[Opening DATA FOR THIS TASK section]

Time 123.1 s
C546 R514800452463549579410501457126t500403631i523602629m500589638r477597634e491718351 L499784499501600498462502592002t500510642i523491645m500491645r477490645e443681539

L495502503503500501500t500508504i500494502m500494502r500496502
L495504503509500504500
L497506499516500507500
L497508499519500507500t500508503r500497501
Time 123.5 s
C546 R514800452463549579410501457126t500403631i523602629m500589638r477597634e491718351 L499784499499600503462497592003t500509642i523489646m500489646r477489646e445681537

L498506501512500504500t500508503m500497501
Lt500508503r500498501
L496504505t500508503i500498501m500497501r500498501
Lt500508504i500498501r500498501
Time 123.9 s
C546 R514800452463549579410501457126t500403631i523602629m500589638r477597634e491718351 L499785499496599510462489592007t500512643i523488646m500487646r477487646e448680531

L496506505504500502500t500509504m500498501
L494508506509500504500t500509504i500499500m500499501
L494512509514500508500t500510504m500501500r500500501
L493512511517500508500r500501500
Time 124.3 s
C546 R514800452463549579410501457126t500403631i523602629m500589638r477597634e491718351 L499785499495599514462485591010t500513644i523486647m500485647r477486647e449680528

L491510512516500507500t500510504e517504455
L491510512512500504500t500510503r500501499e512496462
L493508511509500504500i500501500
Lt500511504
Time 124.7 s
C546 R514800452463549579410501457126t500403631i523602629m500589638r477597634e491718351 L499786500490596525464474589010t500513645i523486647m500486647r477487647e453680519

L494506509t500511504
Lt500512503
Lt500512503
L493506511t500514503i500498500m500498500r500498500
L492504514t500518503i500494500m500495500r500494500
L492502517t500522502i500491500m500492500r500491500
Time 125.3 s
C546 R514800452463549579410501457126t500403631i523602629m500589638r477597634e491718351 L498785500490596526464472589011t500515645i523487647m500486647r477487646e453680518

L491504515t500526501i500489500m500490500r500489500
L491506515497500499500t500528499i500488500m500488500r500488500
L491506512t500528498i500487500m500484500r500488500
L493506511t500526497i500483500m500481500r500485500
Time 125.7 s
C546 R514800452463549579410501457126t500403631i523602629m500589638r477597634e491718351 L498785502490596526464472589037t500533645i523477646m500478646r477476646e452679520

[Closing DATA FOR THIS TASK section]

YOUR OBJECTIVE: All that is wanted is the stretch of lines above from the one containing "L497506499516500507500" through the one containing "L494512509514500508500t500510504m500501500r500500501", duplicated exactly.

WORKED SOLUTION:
L497506499516500507500
L497508499519500507500t500508503r500497501
Time 123.5 s
C546 R514800452463549579410501457126t500403631i523602629m500589638r477597634e491718351 L499784499499600503462497592003t500509642i523489646m500489646r477489646e445681537

L498506501512500504500t500508503m500497501
Lt500508503r500498501
L496504505t500508503i500498501m500497501r500498501
Lt500508504i500498501r500498501
Time 123.9 s
C546 R514800452463549579410501457126t500403631i523602629m500589638r477597634e491718351 L499785499496599510462489592007t500512643i523488646m500487646r477487646e448680531

L496506505504500502500t500509504m500498501
L494508506509500504500t500509504i500499500m500499501
L494512509514500508500t500510504m500501500r500500501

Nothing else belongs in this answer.